Async + LLM gateway APIs returning 5xx

Incident Report for AssemblyAI

Postmortem

Summary: January 29 Outage

On January 29, our Async Transcription and LLM Gateway went down for 25 minutes, followed by two hours of degraded performance. Here's what happened.

Our traffic has been steadily increasing and we received an influx of batch transcription jobs that were higher than usual. Autoscaling did what it should—spun up workers. We ran out of spot instances, fell back to on-demand, then hit AWS's Elastic Network Interface limit. Every ECS task needs an ENI. With no ENIs available, our authentication service couldn't rotate its tasks. It scaled to zero. Everything stopped.

When we tried to recover, a Lambda function meant to help with failures was hammering the AWS API with describe calls, rate-limiting the very operations we needed to bring things back. A tool built for recovery was blocking recovery.

What actually went wrong:

We didn't monitor ENI utilization and our authentication service shared resources with batch workers. Traffic spike in one starved the other.

What we're doing:

Short-term: ENI alerts, isolate auth on dedicated capacity, fix the Lambda.

Medium-term: Full multi-region for everything.
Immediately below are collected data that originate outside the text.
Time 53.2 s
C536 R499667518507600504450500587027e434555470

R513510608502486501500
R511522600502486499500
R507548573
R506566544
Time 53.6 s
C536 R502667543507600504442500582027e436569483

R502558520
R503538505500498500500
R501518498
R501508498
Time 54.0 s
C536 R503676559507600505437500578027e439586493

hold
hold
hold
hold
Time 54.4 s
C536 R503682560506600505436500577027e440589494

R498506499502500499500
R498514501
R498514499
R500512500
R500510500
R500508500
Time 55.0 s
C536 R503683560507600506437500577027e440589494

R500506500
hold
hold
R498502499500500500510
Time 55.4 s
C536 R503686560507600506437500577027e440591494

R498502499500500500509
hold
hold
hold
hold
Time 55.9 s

This was preventable. We had the warning signs and didn't connect them. We're sorry, and we're fixing it.

Posted Feb 05, 2026 - 18:35 UTC

Resolved

We have cleared the backlog, and turnaround times are back to normal. Our team continues to actively monitor the situation. We will provide a post-mortem when available.
Posted Jan 29, 2026 - 19:32 UTC

Update

We are continuing to work through the backlog, and turnaround times are improving. Our team continues to actively monitor the situation. We will provide updates as more information becomes available.
Posted Jan 29, 2026 - 19:18 UTC

Update

We are continuing to see requests being completed. We are working through a backlog of requests, resulting in elevated turnaround times while we recover. Our team continues to actively monitor the situation. We will provide updates as more information becomes available.
Posted Jan 29, 2026 - 18:42 UTC

Monitoring

We are seeing requests beginning to successfully complete and have moved to the monitoring phase. Some requests are still returning 500 errors. Our website is down, and logins may be affected. Our team continues to actively investigate and monitor the situation. We will provide updates as more information becomes available.
Posted Jan 29, 2026 - 18:30 UTC

Update

We are seeing requests beginning to successfully complete and have moved to the monitoring phase. Some requests are still returning 500 errors. Our team continues to actively investigate and monitor the situation. We will provide updates as more information becomes available.
Posted Jan 29, 2026 - 18:29 UTC

Update

We are currently investigating an issue affecting our Async and LLM Gateway services, which are returning 500 errors. Our team is actively working to identify and resolve the problem. We will provide updates as more information becomes available.

All streaming API and EU endpoint services are running normally. This incident is isolated to NA API endpoints for async + LLM gateway.
Posted Jan 29, 2026 - 18:09 UTC

Update

We are continuing to investigate this issue.
Posted Jan 29, 2026 - 18:02 UTC

Investigating

We are currently investigating an issue affecting async + LLM gateway services. More updates to come as we learn more.
Posted Jan 29, 2026 - 17:54 UTC
This incident affected: APIs (Asynchronous API, Streaming API, LLM Gateway) and Web (Website, Playground, Dashboard).